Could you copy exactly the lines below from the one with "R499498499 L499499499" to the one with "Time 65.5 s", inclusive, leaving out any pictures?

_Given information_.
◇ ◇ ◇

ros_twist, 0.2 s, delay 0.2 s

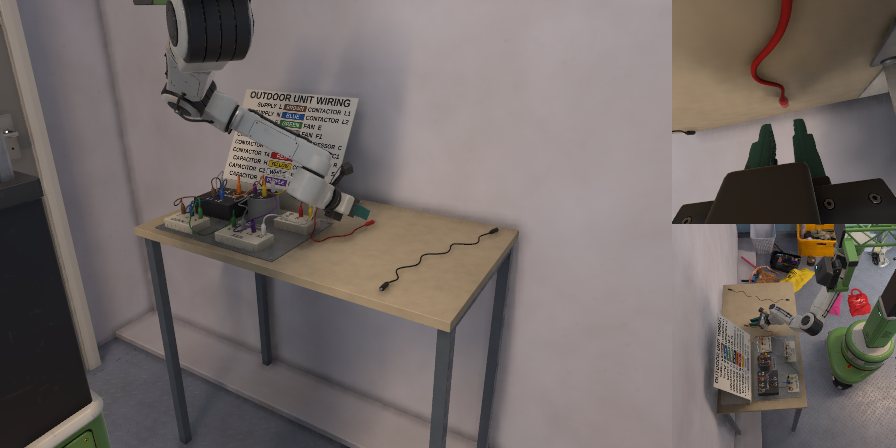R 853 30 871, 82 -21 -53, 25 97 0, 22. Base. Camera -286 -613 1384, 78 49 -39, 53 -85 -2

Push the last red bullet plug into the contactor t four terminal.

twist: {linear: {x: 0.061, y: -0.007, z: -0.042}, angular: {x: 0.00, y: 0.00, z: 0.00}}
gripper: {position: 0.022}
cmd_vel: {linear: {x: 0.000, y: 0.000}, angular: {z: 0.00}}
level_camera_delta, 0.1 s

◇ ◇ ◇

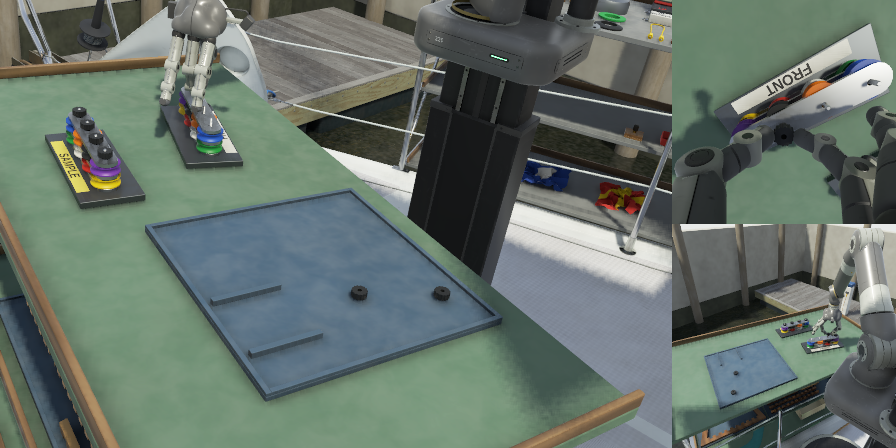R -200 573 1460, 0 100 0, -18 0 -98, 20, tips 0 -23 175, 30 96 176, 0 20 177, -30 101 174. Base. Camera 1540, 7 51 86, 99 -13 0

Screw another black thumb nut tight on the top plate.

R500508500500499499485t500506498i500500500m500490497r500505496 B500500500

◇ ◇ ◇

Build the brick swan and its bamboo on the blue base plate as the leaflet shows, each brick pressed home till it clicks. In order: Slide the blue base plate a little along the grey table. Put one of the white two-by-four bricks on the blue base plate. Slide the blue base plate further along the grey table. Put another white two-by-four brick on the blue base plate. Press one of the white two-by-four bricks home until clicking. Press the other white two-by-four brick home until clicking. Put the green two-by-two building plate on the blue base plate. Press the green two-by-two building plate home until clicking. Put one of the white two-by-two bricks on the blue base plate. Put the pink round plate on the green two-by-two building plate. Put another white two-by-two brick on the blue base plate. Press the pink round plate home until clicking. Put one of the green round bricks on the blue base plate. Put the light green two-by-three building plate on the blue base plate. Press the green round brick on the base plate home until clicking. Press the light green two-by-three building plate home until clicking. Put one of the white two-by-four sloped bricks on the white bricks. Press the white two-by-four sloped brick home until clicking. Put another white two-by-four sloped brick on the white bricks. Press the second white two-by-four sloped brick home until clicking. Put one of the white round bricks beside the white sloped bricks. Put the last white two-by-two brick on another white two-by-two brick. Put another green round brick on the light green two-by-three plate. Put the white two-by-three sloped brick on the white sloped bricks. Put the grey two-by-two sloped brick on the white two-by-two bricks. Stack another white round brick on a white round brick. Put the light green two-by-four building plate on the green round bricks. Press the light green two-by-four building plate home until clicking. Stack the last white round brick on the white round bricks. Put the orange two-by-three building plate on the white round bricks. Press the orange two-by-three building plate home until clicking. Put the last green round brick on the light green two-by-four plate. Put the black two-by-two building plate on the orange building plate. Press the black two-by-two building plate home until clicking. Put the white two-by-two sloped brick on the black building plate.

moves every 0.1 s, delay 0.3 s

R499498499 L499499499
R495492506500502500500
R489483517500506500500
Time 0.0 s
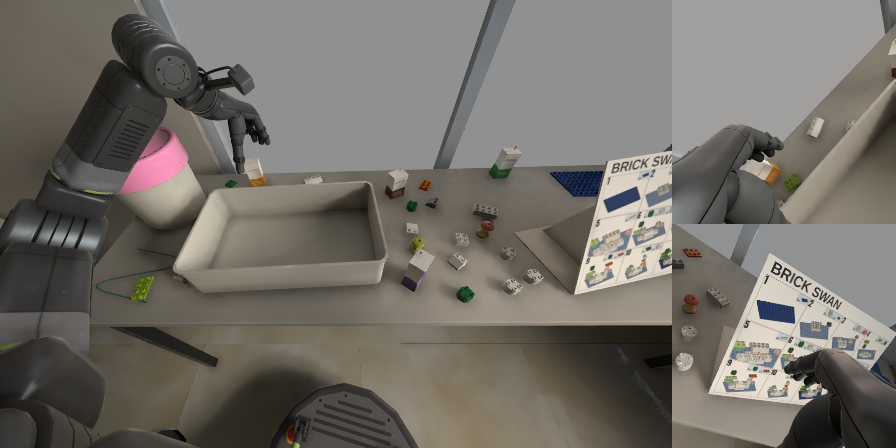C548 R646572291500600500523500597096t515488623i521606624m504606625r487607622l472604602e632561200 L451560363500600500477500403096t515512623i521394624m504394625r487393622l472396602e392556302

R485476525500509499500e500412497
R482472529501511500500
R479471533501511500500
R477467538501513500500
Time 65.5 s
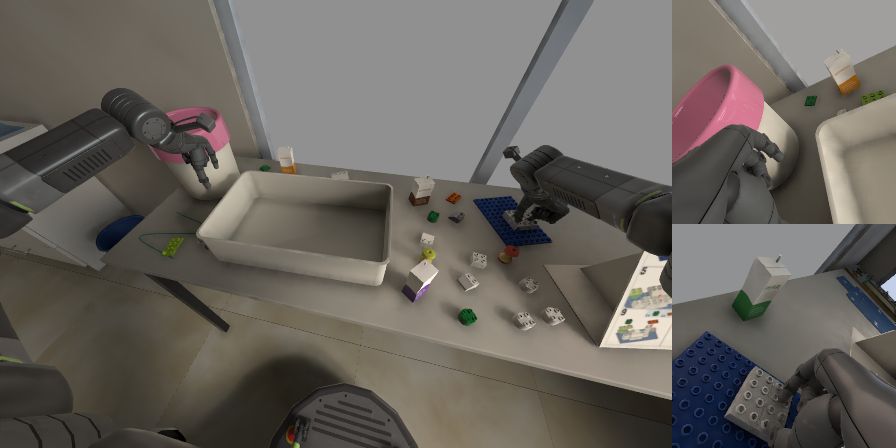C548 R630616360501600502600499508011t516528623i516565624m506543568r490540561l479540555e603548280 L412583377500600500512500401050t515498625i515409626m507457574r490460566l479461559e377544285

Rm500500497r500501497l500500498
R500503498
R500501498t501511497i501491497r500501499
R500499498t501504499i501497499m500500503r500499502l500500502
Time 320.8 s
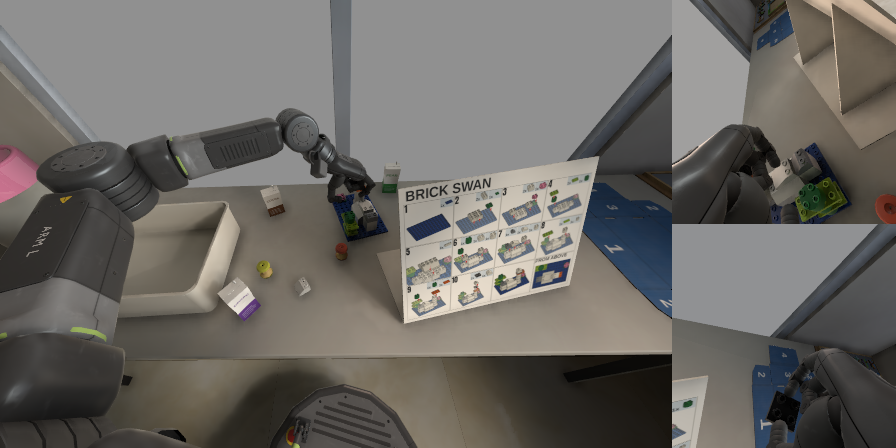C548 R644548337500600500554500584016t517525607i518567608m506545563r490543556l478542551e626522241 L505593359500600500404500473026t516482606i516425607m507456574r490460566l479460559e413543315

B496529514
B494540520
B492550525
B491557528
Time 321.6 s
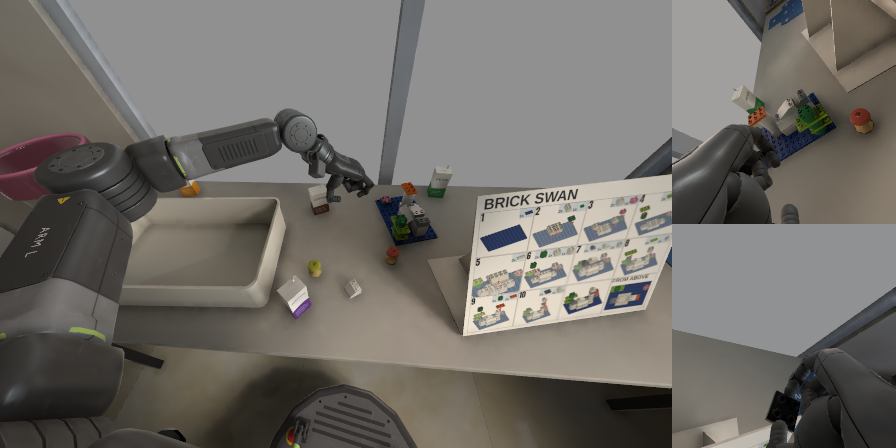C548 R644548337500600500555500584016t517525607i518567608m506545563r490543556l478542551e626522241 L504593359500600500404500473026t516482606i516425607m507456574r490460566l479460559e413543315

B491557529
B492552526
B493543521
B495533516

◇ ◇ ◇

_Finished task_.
R499498499 L499499499
R495492506500502500500
R489483517500506500500
Time 0.0 s
C548 R646572291500600500523500597096t515488623i521606624m504606625r487607622l472604602e632561200 L451560363500600500477500403096t515512623i521394624m504394625r487393622l472396602e392556302

R485476525500509499500e500412497
R482472529501511500500
R479471533501511500500
R477467538501513500500
Time 65.5 s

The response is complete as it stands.